Dear Hayato, All

On Friday, October 03, 2025 14:14 MSK, "Hayato Kuroda (Fujitsu)" 
<[email protected]> wrote:
>> I'm working on the issue. Give me, please, a couple of days to finalize my 
>> work.
> Oh, sorry. I was rude.
It is okay. I very appreciate your help.

> Per my understanding, this happened because there is a lag that restart_lsn of
> the slot is set, and it is protected by the system. Your idea is to ensure the
> restart_lsn is protected by the system before obtaining on-memory LSN, right?

Not sure what you mean by on-memory LSN, but, the issue happens because we have
a lag between restart_lsn assignment and update of
XLogCtl->replicationSlotsMinLSN which is used to protect the WAL. Yes, I propose
to ensure that the protection happens when we assign restart_lsn. It seems to be
wrong that we invalidate slots by its restart_lsn but protect the wal for
slots using XLogCtl->replicationSlotsMinLSN.

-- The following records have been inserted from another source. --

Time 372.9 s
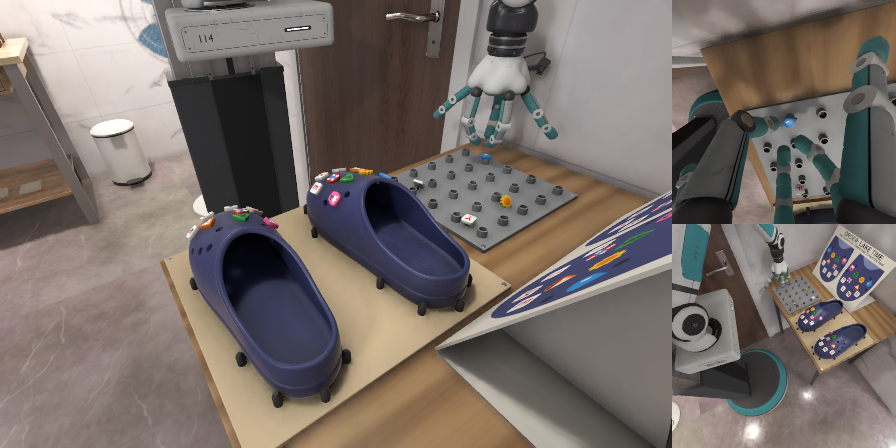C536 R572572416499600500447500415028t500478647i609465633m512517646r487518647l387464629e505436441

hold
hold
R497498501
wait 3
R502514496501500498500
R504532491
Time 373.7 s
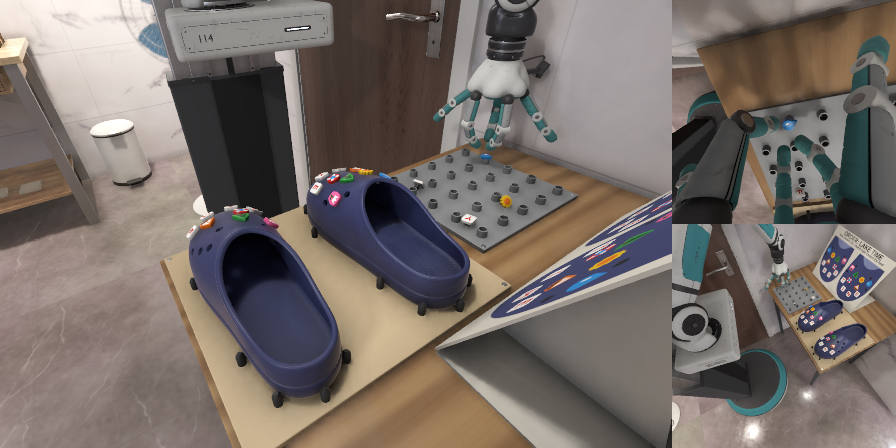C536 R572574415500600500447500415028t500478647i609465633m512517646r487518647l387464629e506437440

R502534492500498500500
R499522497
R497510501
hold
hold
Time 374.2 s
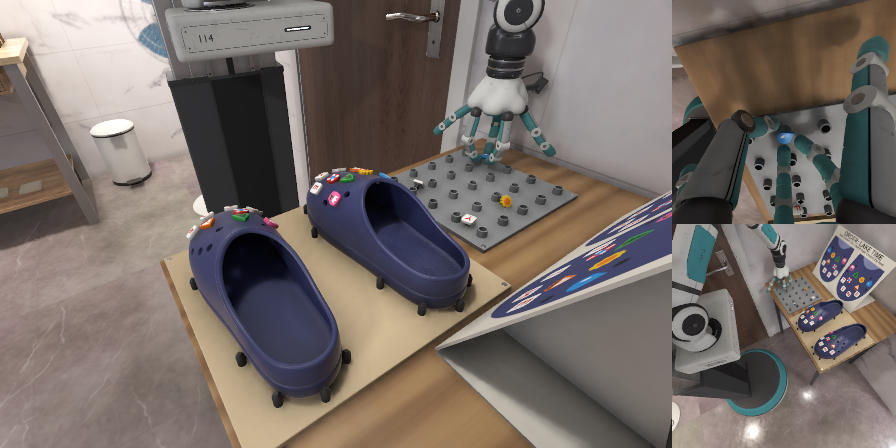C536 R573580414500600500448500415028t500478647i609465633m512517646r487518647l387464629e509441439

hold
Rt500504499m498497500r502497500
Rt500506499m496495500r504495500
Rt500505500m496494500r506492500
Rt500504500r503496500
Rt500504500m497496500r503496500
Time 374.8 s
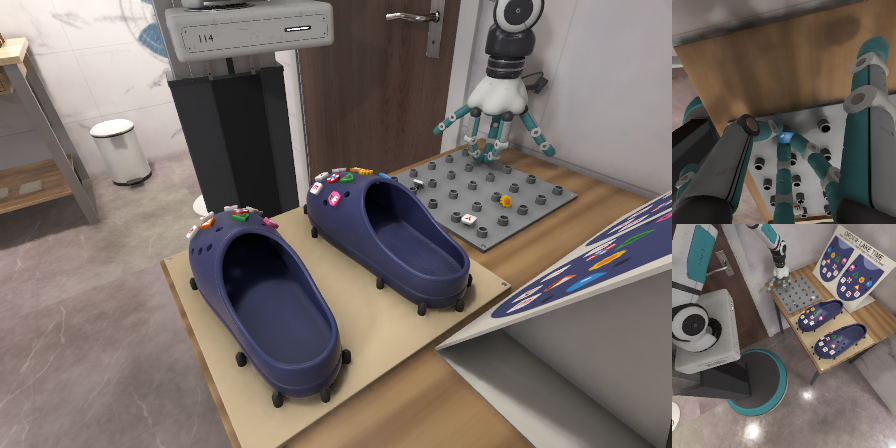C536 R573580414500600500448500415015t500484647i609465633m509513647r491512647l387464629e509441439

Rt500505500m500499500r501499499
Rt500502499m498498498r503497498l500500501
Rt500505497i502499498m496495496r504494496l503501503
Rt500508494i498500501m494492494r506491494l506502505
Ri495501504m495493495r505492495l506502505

Below I tried to write some summary and propose the patch which fixes the 
problem.

The issue was originally reported at [1] and it seems to appear in 17 and
earlier versions. The issue is not reproducible in 18+ versions.

The issue may appear when we create a persistent slot during checkpoint. The WAL
reservation in slots happens in ReplicationSlotReserveWal and executed in three
steps:
    1. Assignment of slot->data.restart_lsn
    2. Update of XLogCtl->replicationSlotMinLSN
    3. Check if WAL segments at restart_lsn are removed, go to step 1 if 
removed.

When the checkpointer calculates the oldest lsn which is used as the lsn horizon
when removing old WAL segments, it takes XLogCtl->replicationSlotMinLSN.
There is a race condition may happen when slot's restart_lsn is already assigned
but XLogCtl->replicationSlotMinLSN is not updated yet. Consider the following
scenario with two processes executing in parallel (checkpointer and backend,
where a new slot is creating):

1. Assign of slot.data->restart_lsn in the backend from GetRedoRecPtr()
2. Assign a new redo LSN in the checkpointer
3. Assign slotsMinReqLSN from XLogCtl->replicationSlotMinLSN in the checkpointer
4. Update of XLogCtl->replicationSlotMinLSN in the backend.
5. Calculation of the WAL horizon for old segments cleanup (KeepLogSeg before
   the call of InvalidateObsoleteReplicationSlots) in the checkpointer.
6. Exit from ReplicationSlotReserveWal in the backend, once the reserved WAL
   segments are not removed at this moment (XLogGetLastRemovedSegno() < segno).
7. Call of InvalidateObsoleteReplicationSlots in the checkpointer will 
invalidate
   the creating slot because its restart_lsn will be less than the calculated
   WAL horizon (the min of slotsMinReqLSN and RedoRecPtr).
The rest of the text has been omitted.